The value of surgical checklists and encouraging all members of a surgical team to speak up about potential sources of error has to be highlighted.

Two summers ago, as bright-eyed third-year medical students, we rushed into clinics and operating rooms, eager to apply our textbook knowledge at last to the daily practice of working with patients.

To our untrained eyes, the system in which we were expected to deploy this knowledge was often baffling, with its unfamiliar rituals of scribbled notes and morning rounds. And it was at its most baffling when things did not go according to plan: if a patient took an unexpected turn for the worse, was that because of natural causes or medical error?

Since the publication of the well-known Institute of Medicine report in 1999 estimating that medical errors kill as many as 98,000 people a year, the topic has become part of the national conversation. More recently, a study in The New England Journal of Medicine and a new book, The Checklist Manifesto, by Dr. Atul Gawande (Metropolitan Books, 2009), have testified to the efficacy of surgical checklists and the value of encouraging all members of a surgical team to speak up about potential sources of error.

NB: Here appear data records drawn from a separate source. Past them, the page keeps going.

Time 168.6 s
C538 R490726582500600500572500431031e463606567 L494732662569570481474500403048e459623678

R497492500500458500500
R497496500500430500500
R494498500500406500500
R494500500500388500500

But so far, the conversation has been slow to trickle down to medical schools.

A 2008 survey by the Liaison Committee on Medical Education, which accredits U.S. medical schools, reported that two-thirds of medical schools mentioned patient safety in a required course, with an average of two sessions on the topic.

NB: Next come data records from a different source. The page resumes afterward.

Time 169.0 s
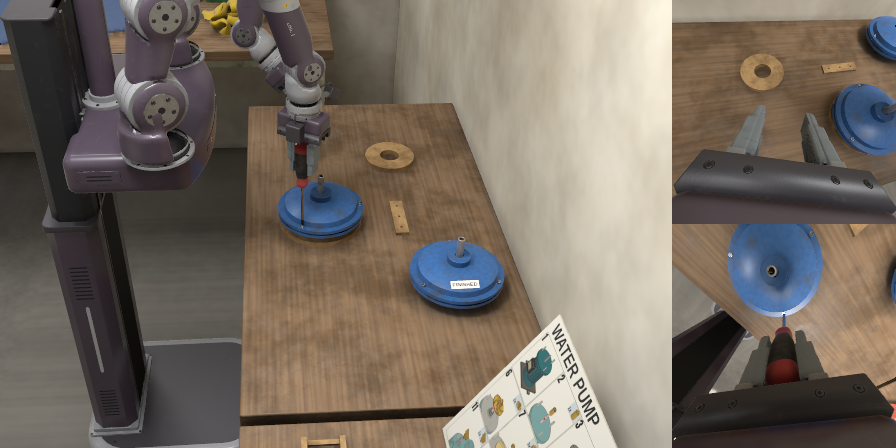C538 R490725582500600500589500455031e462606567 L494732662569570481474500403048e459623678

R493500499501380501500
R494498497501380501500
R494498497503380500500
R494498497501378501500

But another survey of 391 medical students by the non-profit Institute for Healthcare Improvement found that four out of five felt their exposure to the topics of patient safety and quality improvement had been fair at best. And Dr. David Davis, senior director for continuing education and performance improvement at the Association of American Medical Colleges, told us there was “still some debate” about how and when to teach this material.

Why haven’t medical schools moved faster? For one, medical education is a zero-sum game, with vast amounts of material to cover. Dr. Donald M. Berwick, president of the health care institute, said the idea that schools “should give up the Krebs cycle or membrane transport” — basic biochemistry concepts — for patient safety was hard to swallow. Further, doctors tend to put a higher value on their own clinical skills than on communication and cross-checking. While “medicine has historically valued disciplinary excellence — doing your doctoring or surgery right,” Dr. Berwick said, most errors probably “lie at interfaces and handoffs” from one doctor to another.

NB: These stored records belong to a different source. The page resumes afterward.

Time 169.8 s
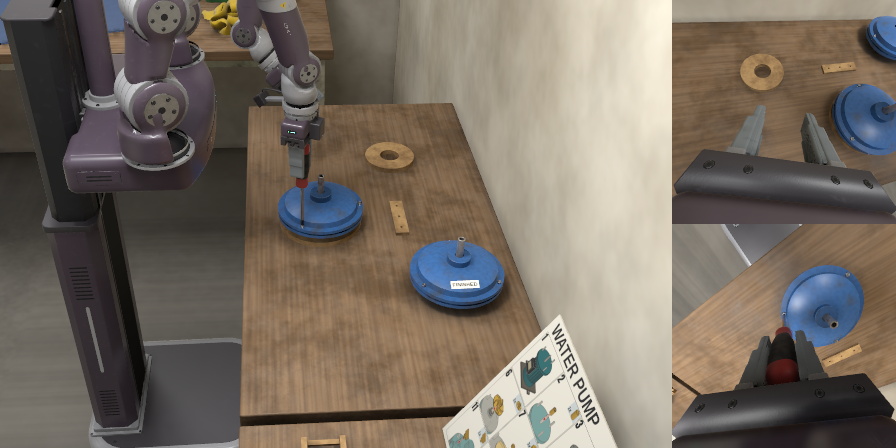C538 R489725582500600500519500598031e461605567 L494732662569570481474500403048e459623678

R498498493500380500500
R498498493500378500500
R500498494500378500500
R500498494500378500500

In 2003, deans at 10 medical schools, including Dartmouth, the University of Minnesota and the University of Illinois, formed a collaborative group to foster communication across disciplines. Each school experiments with teaching strategies, then shares the results with the collaborative.

At Dartmouth, for instance, students participate in debriefing sessions with teams of medical professionals trained to respond quickly to in-hospital emergencies. Courses at other schools have invited parents of children injured or killed as a result of errors to talk with students about their experiences, putting a human face on the problem.

In a new three-week course on patient safety, fourth-year students at the University of Pennsylvania spend time at the Wharton School of the University of Pennsyvania. Among other things, they learn how Toyota’s model of product reliability can be applied to health care.

“The final piece is the economic analysis,” said Dr. Richard Shannon, chairman of the Penn health system’s department of medicine. “What does this mean? What do hospital infections cost in real dollars?”

Through such sessions, students can learn how medical errors are defined and how to tell an error from a negative outcome, said Dr. Melissa A. Fischer, an assistant professor of medicine at the University of Massachusetts Medical School. As she emphasises to her students, “bad things can happen even when everything is done right.”

Because curriculum change at a national level has been slow, organisations like Dr. Berwick’s institute are taking another approach: reaching out to students who are eager to tackle these issues.

The institute’s new Open School for Health Professions is a hub of free online courses, case studies and discussion forums addressing errors and other quality improvement topics. The school went live in fall 2008 and has already registered more than 20,000 students, with more than 173 school- and hospital-based chapters in 41 states and 24 countries, according to its director, Jill Duncan.

The challenge is translating open discussion among medical, nursing and pharmacy students in online forums into open discussion on the hospital floor, and in turn, into day-to-day change in health care quality. Studies have implicated poor communication in medical errors — especially between doctors of different ranks — and demonstrated the role of open communication in improving patient outcomes.

As fresh observers of hospital dynamics across specialties, medical students are in an ideal position to effect change by speaking up. But patient safety experts question whether doctors, particularly those in hierarchical fields like surgery, are really ready to hear it — especially, Dr. Berwick said, from medical students, who run the risk of being labelled “troublemakers” and “naive.”

These factors suggest a pressing need for a cultural shift, one that dissolves the secrecy surrounding medical errors and allows trainees and seasoned doctors to speak openly about their mistakes and those their colleagues have made.

The psychological safety of this blame-free setting can feel scarce indeed in some high-powered institutions. A class-wide poll of third-year students revealed that most of us had witnessed errors by superiors or peers or had committed them ourselves. — © 2010 The New York Times News Service

(Daniel Blumenthal and Ishani Ganguli are fourth-year students at Harvard Medical School.)